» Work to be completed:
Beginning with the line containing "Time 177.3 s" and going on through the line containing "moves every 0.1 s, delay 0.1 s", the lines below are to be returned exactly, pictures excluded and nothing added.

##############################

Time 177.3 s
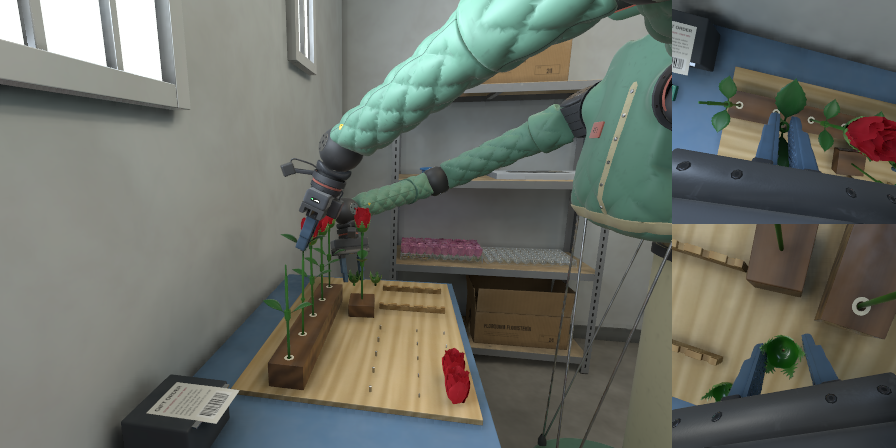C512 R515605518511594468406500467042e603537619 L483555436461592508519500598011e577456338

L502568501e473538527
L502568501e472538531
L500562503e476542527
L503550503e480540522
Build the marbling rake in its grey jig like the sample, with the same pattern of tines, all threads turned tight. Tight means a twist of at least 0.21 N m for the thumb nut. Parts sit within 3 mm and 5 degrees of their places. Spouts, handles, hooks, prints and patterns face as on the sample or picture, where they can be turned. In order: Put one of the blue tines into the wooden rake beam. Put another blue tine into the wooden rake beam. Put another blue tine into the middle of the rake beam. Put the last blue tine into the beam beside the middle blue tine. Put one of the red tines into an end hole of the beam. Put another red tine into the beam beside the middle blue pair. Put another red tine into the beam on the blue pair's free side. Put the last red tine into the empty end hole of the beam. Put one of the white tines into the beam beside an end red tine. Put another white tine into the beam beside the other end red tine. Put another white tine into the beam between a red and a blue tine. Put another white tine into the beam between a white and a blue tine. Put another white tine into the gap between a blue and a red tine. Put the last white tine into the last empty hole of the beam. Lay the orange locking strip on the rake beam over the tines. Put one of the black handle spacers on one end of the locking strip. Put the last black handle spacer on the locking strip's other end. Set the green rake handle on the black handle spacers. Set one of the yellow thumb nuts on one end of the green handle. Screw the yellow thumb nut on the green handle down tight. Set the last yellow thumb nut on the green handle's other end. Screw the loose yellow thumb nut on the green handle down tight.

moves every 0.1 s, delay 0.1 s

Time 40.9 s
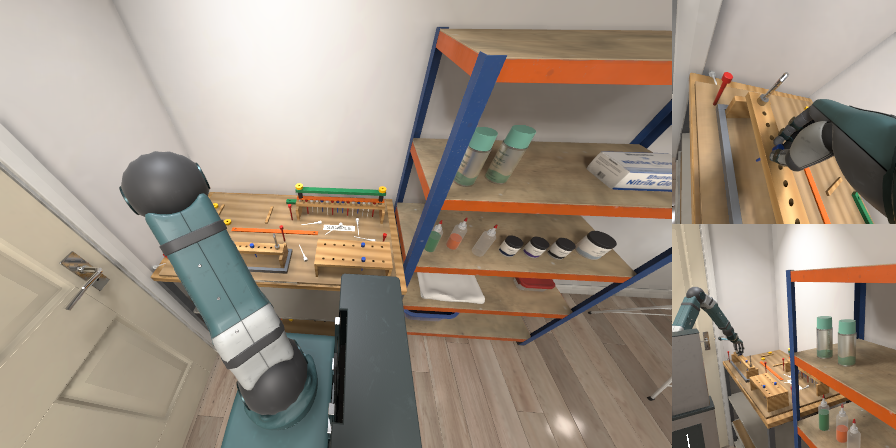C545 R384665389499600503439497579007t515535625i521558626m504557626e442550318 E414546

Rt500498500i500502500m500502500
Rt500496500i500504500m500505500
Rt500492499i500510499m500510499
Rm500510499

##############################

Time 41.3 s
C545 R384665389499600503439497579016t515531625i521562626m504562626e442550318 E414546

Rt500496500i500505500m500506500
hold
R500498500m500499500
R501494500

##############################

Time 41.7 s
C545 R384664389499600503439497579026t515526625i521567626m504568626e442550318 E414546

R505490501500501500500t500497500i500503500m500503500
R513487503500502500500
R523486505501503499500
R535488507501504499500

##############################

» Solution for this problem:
Time 177.3 s
C512 R515605518511594468406500467042e603537619 L483555436461592508519500598011e577456338

L502568501e473538527
L502568501e472538531
L500562503e476542527
L503550503e480540522
Build the marbling rake in its grey jig like the sample, with the same pattern of tines, all threads turned tight. Tight means a twist of at least 0.21 N m for the thumb nut. Parts sit within 3 mm and 5 degrees of their places. Spouts, handles, hooks, prints and patterns face as on the sample or picture, where they can be turned. In order: Put one of the blue tines into the wooden rake beam. Put another blue tine into the wooden rake beam. Put another blue tine into the middle of the rake beam. Put the last blue tine into the beam beside the middle blue tine. Put one of the red tines into an end hole of the beam. Put another red tine into the beam beside the middle blue pair. Put another red tine into the beam on the blue pair's free side. Put the last red tine into the empty end hole of the beam. Put one of the white tines into the beam beside an end red tine. Put another white tine into the beam beside the other end red tine. Put another white tine into the beam between a red and a blue tine. Put another white tine into the beam between a white and a blue tine. Put another white tine into the gap between a blue and a red tine. Put the last white tine into the last empty hole of the beam. Lay the orange locking strip on the rake beam over the tines. Put one of the black handle spacers on one end of the locking strip. Put the last black handle spacer on the locking strip's other end. Set the green rake handle on the black handle spacers. Set one of the yellow thumb nuts on one end of the green handle. Screw the yellow thumb nut on the green handle down tight. Set the last yellow thumb nut on the green handle's other end. Screw the loose yellow thumb nut on the green handle down tight.

moves every 0.1 s, delay 0.1 s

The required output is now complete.